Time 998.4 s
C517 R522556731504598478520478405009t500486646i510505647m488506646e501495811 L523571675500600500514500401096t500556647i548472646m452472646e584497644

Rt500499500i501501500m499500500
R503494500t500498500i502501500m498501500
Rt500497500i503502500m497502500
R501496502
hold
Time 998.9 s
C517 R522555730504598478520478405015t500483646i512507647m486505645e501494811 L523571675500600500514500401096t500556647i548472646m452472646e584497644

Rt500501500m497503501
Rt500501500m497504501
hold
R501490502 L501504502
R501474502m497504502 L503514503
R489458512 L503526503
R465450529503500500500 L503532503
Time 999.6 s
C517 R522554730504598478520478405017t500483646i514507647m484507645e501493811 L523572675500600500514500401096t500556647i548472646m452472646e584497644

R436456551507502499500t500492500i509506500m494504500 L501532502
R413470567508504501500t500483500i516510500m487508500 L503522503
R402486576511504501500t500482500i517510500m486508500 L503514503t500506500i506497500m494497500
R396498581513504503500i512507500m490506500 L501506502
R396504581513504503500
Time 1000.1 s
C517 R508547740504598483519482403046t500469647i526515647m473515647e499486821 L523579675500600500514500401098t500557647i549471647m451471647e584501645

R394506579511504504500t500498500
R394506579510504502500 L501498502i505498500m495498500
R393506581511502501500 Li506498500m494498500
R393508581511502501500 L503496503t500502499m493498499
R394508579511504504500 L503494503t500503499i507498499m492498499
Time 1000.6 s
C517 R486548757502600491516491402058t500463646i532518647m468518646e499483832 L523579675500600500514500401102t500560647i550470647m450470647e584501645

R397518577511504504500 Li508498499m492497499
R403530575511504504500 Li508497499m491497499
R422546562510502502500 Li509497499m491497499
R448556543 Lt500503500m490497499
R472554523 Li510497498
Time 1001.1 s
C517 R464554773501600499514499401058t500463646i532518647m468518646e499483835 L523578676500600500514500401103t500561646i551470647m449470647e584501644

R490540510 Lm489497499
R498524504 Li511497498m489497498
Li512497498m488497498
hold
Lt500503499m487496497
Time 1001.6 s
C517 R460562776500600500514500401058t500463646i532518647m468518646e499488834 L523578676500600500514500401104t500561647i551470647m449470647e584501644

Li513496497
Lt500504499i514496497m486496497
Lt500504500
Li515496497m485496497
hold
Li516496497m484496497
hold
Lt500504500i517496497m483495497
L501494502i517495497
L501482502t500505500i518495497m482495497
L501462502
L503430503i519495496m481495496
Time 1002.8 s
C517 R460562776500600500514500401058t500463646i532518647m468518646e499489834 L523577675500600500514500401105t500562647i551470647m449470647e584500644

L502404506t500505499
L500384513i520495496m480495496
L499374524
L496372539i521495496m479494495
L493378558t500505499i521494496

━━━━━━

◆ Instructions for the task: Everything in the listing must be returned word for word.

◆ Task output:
Time 998.4 s
C517 R522556731504598478520478405009t500486646i510505647m488506646e501495811 L523571675500600500514500401096t500556647i548472646m452472646e584497644

Rt500499500i501501500m499500500
R503494500t500498500i502501500m498501500
Rt500497500i503502500m497502500
R501496502
hold
Time 998.9 s
C517 R522555730504598478520478405015t500483646i512507647m486505645e501494811 L523571675500600500514500401096t500556647i548472646m452472646e584497644

Rt500501500m497503501
Rt500501500m497504501
hold
R501490502 L501504502
R501474502m497504502 L503514503
R489458512 L503526503
R465450529503500500500 L503532503
Time 999.6 s
C517 R522554730504598478520478405017t500483646i514507647m484507645e501493811 L523572675500600500514500401096t500556647i548472646m452472646e584497644

R436456551507502499500t500492500i509506500m494504500 L501532502
R413470567508504501500t500483500i516510500m487508500 L503522503
R402486576511504501500t500482500i517510500m486508500 L503514503t500506500i506497500m494497500
R396498581513504503500i512507500m490506500 L501506502
R396504581513504503500
Time 1000.1 s
C517 R508547740504598483519482403046t500469647i526515647m473515647e499486821 L523579675500600500514500401098t500557647i549471647m451471647e584501645

R394506579511504504500t500498500
R394506579510504502500 L501498502i505498500m495498500
R393506581511502501500 Li506498500m494498500
R393508581511502501500 L503496503t500502499m493498499
R394508579511504504500 L503494503t500503499i507498499m492498499
Time 1000.6 s
C517 R486548757502600491516491402058t500463646i532518647m468518646e499483832 L523579675500600500514500401102t500560647i550470647m450470647e584501645

R397518577511504504500 Li508498499m492497499
R403530575511504504500 Li508497499m491497499
R422546562510502502500 Li509497499m491497499
R448556543 Lt500503500m490497499
R472554523 Li510497498
Time 1001.1 s
C517 R464554773501600499514499401058t500463646i532518647m468518646e499483835 L523578676500600500514500401103t500561646i551470647m449470647e584501644

R490540510 Lm489497499
R498524504 Li511497498m489497498
Li512497498m488497498
hold
Lt500503499m487496497
Time 1001.6 s
C517 R460562776500600500514500401058t500463646i532518647m468518646e499488834 L523578676500600500514500401104t500561647i551470647m449470647e584501644

Li513496497
Lt500504499i514496497m486496497
Lt500504500
Li515496497m485496497
hold
Li516496497m484496497
hold
Lt500504500i517496497m483495497
L501494502i517495497
L501482502t500505500i518495497m482495497
L501462502
L503430503i519495496m481495496
Time 1002.8 s
C517 R460562776500600500514500401058t500463646i532518647m468518646e499489834 L523577675500600500514500401105t500562647i551470647m449470647e584500644

L502404506t500505499
L500384513i520495496m480495496
L499374524
L496372539i521495496m479494495
L493378558t500505499i521494496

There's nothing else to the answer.